Melissa Jayne McNulty April 2019
As a competitive runner and triathlete I usually focus quite one or two sessions per week on strength work – in the past this usually meant dragging myself to the gym and force myself to do the same or similar reps week in, week out. Yawn.
That was until I discovered Mike’s Wednesday night (and Saturday morning) bootcamp! Everybody (whatever your level of fitness) is made to feel welcome at the sessions which are professional, well organised and there is always a little twist to make sure you are pushed to your limits. You leave the session feeling like you have had a full body strength, agility and cardio workout. It did not take very long before I started feeling and seeing the benefits in my body and performance.
Mike is also great at providing valuable advice on correct posture and technique for each of the exercises, and is always ready to lend an ear if anybody has any questions.
I no longer dread the facing the boredom of an hour in the gym, Mike’s sessions are a blast and something to really look forward to.
Jon Ferguson – April 2017
Since working with my personal trainer Mike, I have massively improved my upper body strength, core strength and cardio; and my overall fitness levels have increased dramatically.
Each session planned is tailored to my individual needs & Mike is constantly changing & adapting the programme to challenge, encourage & improve my fitness & lifestyle.
Mike is positive, enthusiastic & inspirational; who will push you to your absolute limit and make it possible for you to achieve your fitness goals.
He always helps you realise and reach your full potential in each training session, so that you feel you have accomplished your aim. I would recommend Mike as a personal trainer to anyone who is looking to lose weight, gain muscle, build body confidence and improve all over body fitness.
Hayley Lori Taggart - Feb 2016
In 2010 my whole life changed, I was diagnosed with breast cancer. After six months of intense chemotherapy and 20 days radiotherapy my fitness levels were at rock bottom.
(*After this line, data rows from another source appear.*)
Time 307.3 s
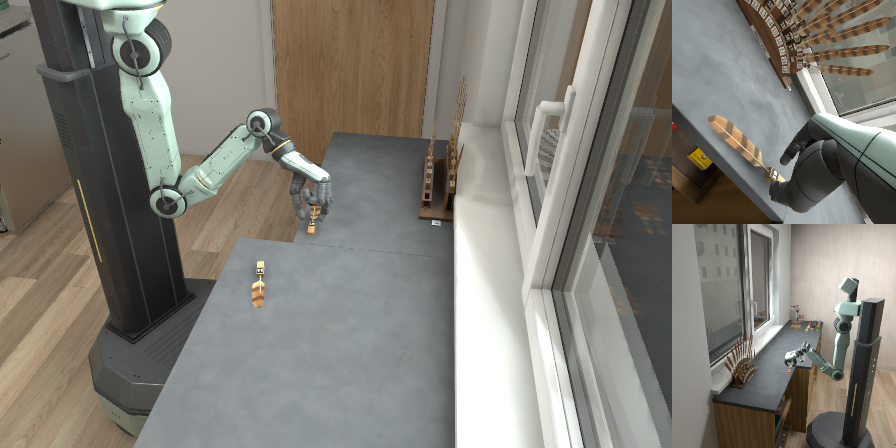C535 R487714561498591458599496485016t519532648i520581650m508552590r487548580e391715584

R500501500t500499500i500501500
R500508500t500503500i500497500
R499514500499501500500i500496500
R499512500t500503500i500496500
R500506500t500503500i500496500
For the following three years I found exercise and mobility difficult, but struggled on. Feeling very unfit, I was convinced that this was how I had been left from all the treatment I had previously received.
Mike has changed my outlook on life by showing me that exercise can overcome a negative state of mind, with a can do approach. I have never found the gym enticing, finding it boring. Mike works with me on a one to one basis pushing me to limits I did not know I could reach.
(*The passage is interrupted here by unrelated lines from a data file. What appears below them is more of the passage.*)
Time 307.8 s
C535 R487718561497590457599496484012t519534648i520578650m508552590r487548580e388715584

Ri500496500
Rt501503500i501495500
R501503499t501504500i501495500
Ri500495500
The results are, in six weeks with one hour per week sessions I have dropped two dress sizes, have become unrecognisably active as opposed to being a couch potato. If you recognise this as being you, please I urge you to make changes and contact mike as you really will benefit from the experience and feel very energised.
Karen Weaver - July 2015
Before I started training with Mike I was overweight, conscious of my appearance and lacking confidence, I had never trained before or entered a gym.
Mike was recommended to me by a close friend who had been training with him. I thought, 'what have I got to lose', so I contacted Mike, explained my concerns and was asked to meet him for an informal chat.
Since then Mike has been training me on a one to one basis, I have lost weight, become fitter, my stamina has improved so I can go on walks that I never did before, but best of all my confidence has returned.
I am a better person than I was a year ago. I 100% recommend Mike and I am sure that he can do for you what he did for me.